[dropcap]C[/dropcap]’è da dire che i primi anni, internet, fece preoccupare realmente la classe politica italiana. Quando cominciarono a diffondersi, con velocità impressionante, le prime notizie di inciuci ed inciucetti, di norme per gli interessi di parte, di scandali giudiziari o anche solo moralmente biasimabili, ci furono momenti di tensione tangibile: se le notizie escono e si spandono con una sollecitudine impressionante, e verso così tante persone, è difficile occultare qualsiasi attività, anche quella divenuta oramai ordinaria amministrazione, ad esempio incassare un finanziamento pubblico.
Poi, con l’agilità di Nino Castelnuovo, si è deciso di saltare il fosso. Cosa fai quando il nemico non lo puoi battere? Ti allei? No, te ne fotti. Qui il nemico non è la rete, perlomeno non direttamente, perché la rete è un mezzo, il nemico, di comportamenti perennemente ambigui ed infidi, è la coscienza civile che assopita per decenni si sveglia e decide di non ingoiare più bocconi indigesti.
Con il passare del tempo si è potuto notare che i comportamenti illeciti o anche solo immorali, le norme vergogna e i privilegi auto elargiti (senza meriti, anzi), venivano criticati e commentati un po’ ovunque con profondo biasimo, e poi? Basta, nient’altro. Si, certo, ci sono state manifestazioni, raccolte firme, un po’ di insensata e spesso dannosa (perché fine a se stessa) confusione, ma di concreto niente. La concretezza maggiore, che piaccia o no, la si è raggiunta con i quasi duecento grillini mandati in parlamento, i quali hanno smosso un po’ le torbide e placide acque: qualche provvedimento vergognoso in meno, qualche privilegio distribuito a grappolo evitato, niente di rilevante però, purtroppo per noi. Perché, nonostante il controllo fosse diventato ancora più stressante (con questi in parlamento, manco fossero spie), non vuol dire si debba rinunciare interamente alle vecchie abitudini. Ad esempio i vecchi e saporiti rimborsi elettorali? E chi li tocca. Le segretamente adorate, ma pubblicamente odiate, province? Non si sfiorano nemmeno con un petalo di rosa.

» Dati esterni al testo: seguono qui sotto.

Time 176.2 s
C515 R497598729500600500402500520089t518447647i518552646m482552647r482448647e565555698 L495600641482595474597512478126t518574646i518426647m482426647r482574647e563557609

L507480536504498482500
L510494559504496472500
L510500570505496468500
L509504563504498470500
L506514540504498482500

Ieri alla camera, Di Battista dei Cinque Stelle, ha utilizzato un’espressione perfetta per definire il PD: “Moralmente zoppicante”. Il campo di battaglia, questa volta, è la conversione del decreto legge sul femminicidio, all’interno del quale, magicamente, è comparso un emendamento salva province.
Quello che ci si chiede ossessivamente è: gli elettori del PD? Perché se è come dice Di Battista, e fino ad ora è arduo dargli torto, ed il PD continui a mostrarsi moralmente zoppicante e diversamente onesto, allora più passa il tempo e più la situazione si complica. Perché ci sono eccome le persone (sempre meno) che ancora ricordano le intenzioni di chi realmente voleva un partito progressista: Casson, che cerca di rimediare alle troppe uscite dei suoi colleghi di partito che paiono come “diversamente berlusconiani” (anche normalmente berlusconiani), Giachetti, che si batte donchisciottianamente contro il porcellum che praticamente nessuno vuole cambiare eccetto i parlamentari che gli hanno votato la mozione, i quali, purtroppo per lui, non sono del suo partito. Qualcuno c’è, ma è sempre più concreto il dubbio che forse siano davvero delle “foglie di fico”, e che la vera anima di quel partito sia oramai profondamente corrotta. Ci vanno bene le province, ci va bene il Porcellum, ci vanno bene i rimborsi e anche gli stipendi non tagliati, ci va bene eliminare l’Imu sulla prima casa anche se di lusso e non poter riportare l’IVA al 21%. Al PD che sta in parlamento va bene tutto questo, ma a chi li ha votati e li voterà? Perché delle due l’una: o si smette di dire che è un partito di Sinistra (l’abrogazione del reato di immigrazione clandestina è stata proposta dai Cinque Stelle) e si accetta la realtà di un partito amorfo, oppure si vive nel sogno di un partito che non c’è mai stato, perché, come si dice “chi va con lo zoppo…”.